Friday, 1 July 2016

"...still not wearing stockings!": advice and recommendations from the Royal Victoria Dispensary

This week, Rebecca continues her exploration of the case notes from the Royal Victoria Dispensary, examining what they teach us about the treatment of tuberculosis throughout a period of drastic changes.

Last time I wrote here I described the signs and symptoms that the doctors of the Royal Victoria Dispensary (RVD) were looking for when a patient attended for examination. This time, I will look at what happened next.

A typical case note from the RVD (LHB41/CC/2/PR2.5741)
Following the initial examination, patients would be x-rayed and clinically examined. A diagnosis could then be made, based on which recommendations would be given. The majority of patients who attended the dispensary did not receive a diagnosis, though sometimes they displayed signs which meant that the doctor would recommend them to rest up for a while. Of the patients who received a diagnosis, many had respiratory issues such as bronchitis, asthma, or some form of ‘catarrh’, and only a small proportion of patients would be diagnosed with tuberculosis. Cardiac diagnoses would also be given on occasion, chiefly mitral valve stenosis or mitral incompetence. 

Examples of recommendations given to patients who attended the dispensary.

(Clockwise from top L: "To stop smoking and to keep earlier hours - crooning in a dancehall: attending every night except Sundays", "To keep earlier hours", "To stop smoking To be less in the company of the 'boy friend'", "To wear stockings", "To stop smoking + excessive tea-drinking", "To stop smoking To stop dancing at nights". )
If tuberculosis was diagnosed, recommendations were given for the treatment of the patient. Most of these were fairly standard, such as taking bed rest, being put on waiting list for a hospital, or being sent to their GP for treatment. Patients might also be advised to seek better employment, generally because their work was too dusty or strenuous to be compatible with effective recovery. 
Sometimes the recommendations were a little more, for want of a better word, patriarchal. Patients (particularly young women) would be told to stop going out dancing in the evenings, or to wear stockings – sensible advice, but very different to what we would expect from our GPs nowadays. Women could be refused permission to marry, or at least told not to get pregnant - married women could be referred to family planning services, and therapeutic abortions were occasionally considered for the sickest patients.
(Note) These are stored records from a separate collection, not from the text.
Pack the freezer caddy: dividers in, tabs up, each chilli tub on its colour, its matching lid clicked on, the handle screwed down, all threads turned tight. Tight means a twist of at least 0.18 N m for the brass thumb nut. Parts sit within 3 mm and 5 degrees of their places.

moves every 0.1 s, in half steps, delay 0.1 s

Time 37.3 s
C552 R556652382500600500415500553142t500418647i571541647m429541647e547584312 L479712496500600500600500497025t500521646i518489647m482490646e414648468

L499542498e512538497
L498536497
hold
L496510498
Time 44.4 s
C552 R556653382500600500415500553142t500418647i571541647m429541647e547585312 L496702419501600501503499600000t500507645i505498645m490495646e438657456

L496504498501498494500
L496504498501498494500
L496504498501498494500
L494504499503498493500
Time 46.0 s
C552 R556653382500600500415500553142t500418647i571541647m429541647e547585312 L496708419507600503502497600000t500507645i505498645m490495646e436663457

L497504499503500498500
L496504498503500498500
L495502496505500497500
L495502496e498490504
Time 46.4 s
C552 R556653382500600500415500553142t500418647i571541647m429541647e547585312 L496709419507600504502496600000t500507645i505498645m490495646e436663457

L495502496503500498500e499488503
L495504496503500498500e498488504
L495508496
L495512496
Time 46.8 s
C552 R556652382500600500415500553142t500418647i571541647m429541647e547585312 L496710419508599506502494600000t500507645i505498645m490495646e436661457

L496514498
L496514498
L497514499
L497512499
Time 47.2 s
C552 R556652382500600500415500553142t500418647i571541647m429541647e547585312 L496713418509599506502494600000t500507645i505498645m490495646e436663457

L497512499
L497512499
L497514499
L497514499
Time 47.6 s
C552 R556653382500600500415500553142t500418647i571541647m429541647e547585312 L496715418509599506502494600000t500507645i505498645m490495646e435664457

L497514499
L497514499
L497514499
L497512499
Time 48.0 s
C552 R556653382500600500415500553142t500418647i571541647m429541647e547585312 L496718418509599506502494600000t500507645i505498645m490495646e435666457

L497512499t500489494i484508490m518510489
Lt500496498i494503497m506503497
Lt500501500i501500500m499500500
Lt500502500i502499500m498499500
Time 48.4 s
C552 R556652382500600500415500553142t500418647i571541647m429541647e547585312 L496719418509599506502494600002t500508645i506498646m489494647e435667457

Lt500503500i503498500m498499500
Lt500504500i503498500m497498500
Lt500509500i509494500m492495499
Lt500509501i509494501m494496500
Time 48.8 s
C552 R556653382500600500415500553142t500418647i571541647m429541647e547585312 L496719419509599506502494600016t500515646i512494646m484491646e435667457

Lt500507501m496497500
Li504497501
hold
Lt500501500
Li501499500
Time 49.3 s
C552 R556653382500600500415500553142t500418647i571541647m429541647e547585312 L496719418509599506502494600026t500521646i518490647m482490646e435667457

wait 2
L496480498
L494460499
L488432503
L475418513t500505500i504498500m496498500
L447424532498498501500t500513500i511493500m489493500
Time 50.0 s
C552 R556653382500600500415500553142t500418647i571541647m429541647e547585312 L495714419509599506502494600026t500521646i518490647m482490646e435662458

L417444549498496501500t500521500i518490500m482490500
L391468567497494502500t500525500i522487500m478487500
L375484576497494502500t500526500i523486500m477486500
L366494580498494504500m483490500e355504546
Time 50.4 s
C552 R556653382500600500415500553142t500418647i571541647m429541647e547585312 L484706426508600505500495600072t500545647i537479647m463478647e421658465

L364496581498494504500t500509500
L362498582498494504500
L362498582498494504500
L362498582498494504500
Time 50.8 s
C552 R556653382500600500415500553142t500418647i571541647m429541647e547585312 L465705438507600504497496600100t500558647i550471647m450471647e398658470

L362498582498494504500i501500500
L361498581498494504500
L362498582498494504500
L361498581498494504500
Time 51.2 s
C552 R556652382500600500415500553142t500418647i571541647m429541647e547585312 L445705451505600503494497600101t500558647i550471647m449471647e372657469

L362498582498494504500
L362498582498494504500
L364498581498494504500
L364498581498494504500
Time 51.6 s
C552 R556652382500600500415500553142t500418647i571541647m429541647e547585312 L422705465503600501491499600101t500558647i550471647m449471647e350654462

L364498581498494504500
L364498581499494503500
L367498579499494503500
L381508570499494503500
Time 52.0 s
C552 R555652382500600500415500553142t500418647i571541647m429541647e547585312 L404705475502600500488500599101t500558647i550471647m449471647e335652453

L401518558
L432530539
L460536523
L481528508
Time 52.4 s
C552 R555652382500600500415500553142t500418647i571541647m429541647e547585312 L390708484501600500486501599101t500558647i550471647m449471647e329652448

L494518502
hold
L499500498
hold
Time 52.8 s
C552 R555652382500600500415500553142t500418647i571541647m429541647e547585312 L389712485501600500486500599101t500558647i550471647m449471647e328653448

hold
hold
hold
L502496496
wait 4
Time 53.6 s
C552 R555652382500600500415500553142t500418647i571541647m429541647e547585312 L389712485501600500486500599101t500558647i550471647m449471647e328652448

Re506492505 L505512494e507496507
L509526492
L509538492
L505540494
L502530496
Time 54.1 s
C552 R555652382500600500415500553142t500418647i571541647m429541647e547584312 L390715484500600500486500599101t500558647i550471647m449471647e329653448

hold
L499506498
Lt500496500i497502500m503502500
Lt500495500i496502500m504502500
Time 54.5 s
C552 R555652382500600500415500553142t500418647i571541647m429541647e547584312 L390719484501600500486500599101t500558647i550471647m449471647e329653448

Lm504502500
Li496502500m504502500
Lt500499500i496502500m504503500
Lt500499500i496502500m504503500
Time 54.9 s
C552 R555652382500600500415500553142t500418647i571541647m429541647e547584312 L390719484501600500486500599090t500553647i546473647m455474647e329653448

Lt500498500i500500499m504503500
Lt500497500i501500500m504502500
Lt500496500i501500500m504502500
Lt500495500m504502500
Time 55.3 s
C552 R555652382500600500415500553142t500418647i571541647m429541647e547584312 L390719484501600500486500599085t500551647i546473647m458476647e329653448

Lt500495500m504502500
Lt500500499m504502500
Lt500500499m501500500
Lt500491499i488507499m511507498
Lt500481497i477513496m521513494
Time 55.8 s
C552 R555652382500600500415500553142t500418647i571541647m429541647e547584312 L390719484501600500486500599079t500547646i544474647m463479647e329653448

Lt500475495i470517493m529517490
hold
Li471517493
Extract of a case note from a patient eager to get married, who is "told that the matter will not be considered until the first year after discharge." She is eventually "allowed to get married with explanation of reservations."

Extract of a case note from a recently married patient, who is referred to the Mothers' Welfare Clinic and fitted with a 'Dutch cap'.
The dispensary was not able to provide much by way of treatment for tuberculosis. Instead, patients with severe tuberculosis would be referred to one of Edinburgh’s hospitals, generally City Hospital or the Royal Victoria Hospital, where they could receive supervised bed rest and surgical treatment.
For patients with a less severe diagnosis, not much could be done – they would be told to rest and referred to the almoner to apply for a Tuberculosis Allowance so that they didn't have to work and they would return for regular monitoring to check to progression of the disease, but there were no medications available to be given until the 1950s when the more serious cases were increasingly given some combination of anti-tuberculosis antibiotics, usually PAS with Streptomycin.

A bay full of RVD case notes in our store room - each box contains around 500 case notes!

By our current estimate, we have over 20,000 case notes from Royal Victoria Dispensary from the 1940s and 1950s. The individual case notes are not very thick, but the sheer volume of them means that they provide a great insight into the running of the dispensary. This was the period in which antibiotics and mass radiography led to a massive and permanent decline in the rate of tuberculosis, and these records really show us the transformations that were taking place in how patients would be referred for examination, what signs were being looked for, and the changes in treatments and care given over this short period. The records of the RVD therefore allow us to gain a real insight into what was happening at this pivotal moment in the treatment of tuberculosis in Edinburgh.